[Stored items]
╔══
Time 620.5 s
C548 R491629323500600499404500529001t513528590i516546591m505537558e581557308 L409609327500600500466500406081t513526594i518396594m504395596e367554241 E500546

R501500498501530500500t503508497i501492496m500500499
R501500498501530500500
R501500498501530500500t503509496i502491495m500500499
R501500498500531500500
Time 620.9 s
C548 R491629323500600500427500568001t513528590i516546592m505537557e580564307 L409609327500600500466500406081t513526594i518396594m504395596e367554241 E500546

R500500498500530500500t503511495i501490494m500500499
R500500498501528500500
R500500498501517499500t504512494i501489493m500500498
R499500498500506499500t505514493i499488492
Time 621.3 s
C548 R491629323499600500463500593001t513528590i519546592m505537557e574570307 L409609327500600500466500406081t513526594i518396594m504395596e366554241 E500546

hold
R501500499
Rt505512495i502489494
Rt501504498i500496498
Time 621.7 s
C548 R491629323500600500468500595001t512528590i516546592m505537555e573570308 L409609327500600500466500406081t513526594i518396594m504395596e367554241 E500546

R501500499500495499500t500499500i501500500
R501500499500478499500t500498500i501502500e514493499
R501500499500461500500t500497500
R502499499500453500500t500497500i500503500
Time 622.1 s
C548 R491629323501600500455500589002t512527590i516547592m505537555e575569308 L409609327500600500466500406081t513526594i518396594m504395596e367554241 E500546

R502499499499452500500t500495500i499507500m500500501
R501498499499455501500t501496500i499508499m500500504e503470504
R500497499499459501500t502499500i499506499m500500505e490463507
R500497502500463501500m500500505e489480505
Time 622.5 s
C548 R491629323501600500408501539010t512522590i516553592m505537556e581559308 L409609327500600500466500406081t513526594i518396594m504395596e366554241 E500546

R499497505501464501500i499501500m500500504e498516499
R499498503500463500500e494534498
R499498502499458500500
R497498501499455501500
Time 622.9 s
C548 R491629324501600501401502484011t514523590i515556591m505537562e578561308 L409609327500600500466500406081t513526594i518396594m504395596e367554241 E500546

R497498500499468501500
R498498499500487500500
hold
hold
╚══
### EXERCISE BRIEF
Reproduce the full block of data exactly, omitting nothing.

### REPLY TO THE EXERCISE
Time 620.5 s
C548 R491629323500600499404500529001t513528590i516546591m505537558e581557308 L409609327500600500466500406081t513526594i518396594m504395596e367554241 E500546

R501500498501530500500t503508497i501492496m500500499
R501500498501530500500
R501500498501530500500t503509496i502491495m500500499
R501500498500531500500
Time 620.9 s
C548 R491629323500600500427500568001t513528590i516546592m505537557e580564307 L409609327500600500466500406081t513526594i518396594m504395596e367554241 E500546

R500500498500530500500t503511495i501490494m500500499
R500500498501528500500
R500500498501517499500t504512494i501489493m500500498
R499500498500506499500t505514493i499488492
Time 621.3 s
C548 R491629323499600500463500593001t513528590i519546592m505537557e574570307 L409609327500600500466500406081t513526594i518396594m504395596e366554241 E500546

hold
R501500499
Rt505512495i502489494
Rt501504498i500496498
Time 621.7 s
C548 R491629323500600500468500595001t512528590i516546592m505537555e573570308 L409609327500600500466500406081t513526594i518396594m504395596e367554241 E500546

R501500499500495499500t500499500i501500500
R501500499500478499500t500498500i501502500e514493499
R501500499500461500500t500497500
R502499499500453500500t500497500i500503500
Time 622.1 s
C548 R491629323501600500455500589002t512527590i516547592m505537555e575569308 L409609327500600500466500406081t513526594i518396594m504395596e367554241 E500546

R502499499499452500500t500495500i499507500m500500501
R501498499499455501500t501496500i499508499m500500504e503470504
R500497499499459501500t502499500i499506499m500500505e490463507
R500497502500463501500m500500505e489480505
Time 622.5 s
C548 R491629323501600500408501539010t512522590i516553592m505537556e581559308 L409609327500600500466500406081t513526594i518396594m504395596e366554241 E500546

R499497505501464501500i499501500m500500504e498516499
R499498503500463500500e494534498
R499498502499458500500
R497498501499455501500
Time 622.9 s
C548 R491629324501600501401502484011t514523590i515556591m505537562e578561308 L409609327500600500466500406081t513526594i518396594m504395596e367554241 E500546

R497498500499468501500
R498498499500487500500
hold
hold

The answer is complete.